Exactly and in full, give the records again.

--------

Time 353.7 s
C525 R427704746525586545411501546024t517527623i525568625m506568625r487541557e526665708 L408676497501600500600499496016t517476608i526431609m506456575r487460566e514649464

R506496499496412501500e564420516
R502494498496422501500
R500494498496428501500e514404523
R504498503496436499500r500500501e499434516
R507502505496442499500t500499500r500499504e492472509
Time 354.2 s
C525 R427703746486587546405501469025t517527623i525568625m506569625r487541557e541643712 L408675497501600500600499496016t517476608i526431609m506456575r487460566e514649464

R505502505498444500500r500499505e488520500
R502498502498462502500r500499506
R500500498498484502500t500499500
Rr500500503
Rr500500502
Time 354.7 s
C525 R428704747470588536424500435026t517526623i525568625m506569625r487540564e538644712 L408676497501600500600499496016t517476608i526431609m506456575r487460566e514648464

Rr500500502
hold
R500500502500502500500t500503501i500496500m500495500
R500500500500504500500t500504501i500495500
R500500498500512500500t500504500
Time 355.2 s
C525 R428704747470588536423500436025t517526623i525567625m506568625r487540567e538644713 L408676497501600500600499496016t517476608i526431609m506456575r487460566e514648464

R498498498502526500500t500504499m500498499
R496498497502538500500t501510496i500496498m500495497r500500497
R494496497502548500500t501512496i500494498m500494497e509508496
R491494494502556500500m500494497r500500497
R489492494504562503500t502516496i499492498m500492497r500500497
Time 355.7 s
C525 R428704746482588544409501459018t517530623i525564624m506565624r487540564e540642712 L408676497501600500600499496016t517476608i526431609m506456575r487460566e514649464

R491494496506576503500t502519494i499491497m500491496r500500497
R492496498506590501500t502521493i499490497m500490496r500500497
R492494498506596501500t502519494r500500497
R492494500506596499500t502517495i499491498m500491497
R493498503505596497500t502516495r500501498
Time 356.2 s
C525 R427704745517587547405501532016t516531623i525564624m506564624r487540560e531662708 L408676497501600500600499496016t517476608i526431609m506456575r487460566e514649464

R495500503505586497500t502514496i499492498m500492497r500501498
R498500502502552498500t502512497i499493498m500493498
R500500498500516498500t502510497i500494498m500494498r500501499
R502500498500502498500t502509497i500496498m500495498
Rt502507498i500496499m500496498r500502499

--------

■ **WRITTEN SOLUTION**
Time 353.7 s
C525 R427704746525586545411501546024t517527623i525568625m506568625r487541557e526665708 L408676497501600500600499496016t517476608i526431609m506456575r487460566e514649464

R506496499496412501500e564420516
R502494498496422501500
R500494498496428501500e514404523
R504498503496436499500r500500501e499434516
R507502505496442499500t500499500r500499504e492472509
Time 354.2 s
C525 R427703746486587546405501469025t517527623i525568625m506569625r487541557e541643712 L408675497501600500600499496016t517476608i526431609m506456575r487460566e514649464

R505502505498444500500r500499505e488520500
R502498502498462502500r500499506
R500500498498484502500t500499500
Rr500500503
Rr500500502
Time 354.7 s
C525 R428704747470588536424500435026t517526623i525568625m506569625r487540564e538644712 L408676497501600500600499496016t517476608i526431609m506456575r487460566e514648464

Rr500500502
hold
R500500502500502500500t500503501i500496500m500495500
R500500500500504500500t500504501i500495500
R500500498500512500500t500504500
Time 355.2 s
C525 R428704747470588536423500436025t517526623i525567625m506568625r487540567e538644713 L408676497501600500600499496016t517476608i526431609m506456575r487460566e514648464

R498498498502526500500t500504499m500498499
R496498497502538500500t501510496i500496498m500495497r500500497
R494496497502548500500t501512496i500494498m500494497e509508496
R491494494502556500500m500494497r500500497
R489492494504562503500t502516496i499492498m500492497r500500497
Time 355.7 s
C525 R428704746482588544409501459018t517530623i525564624m506565624r487540564e540642712 L408676497501600500600499496016t517476608i526431609m506456575r487460566e514649464

R491494496506576503500t502519494i499491497m500491496r500500497
R492496498506590501500t502521493i499490497m500490496r500500497
R492494498506596501500t502519494r500500497
R492494500506596499500t502517495i499491498m500491497
R493498503505596497500t502516495r500501498
Time 356.2 s
C525 R427704745517587547405501532016t516531623i525564624m506564624r487540560e531662708 L408676497501600500600499496016t517476608i526431609m506456575r487460566e514649464

R495500503505586497500t502514496i499492498m500492497r500501498
R498500502502552498500t502512497i499493498m500493498
R500500498500516498500t502510497i500494498m500494498r500501499
R502500498500502498500t502509497i500496498m500495498
Rt502507498i500496499m500496498r500502499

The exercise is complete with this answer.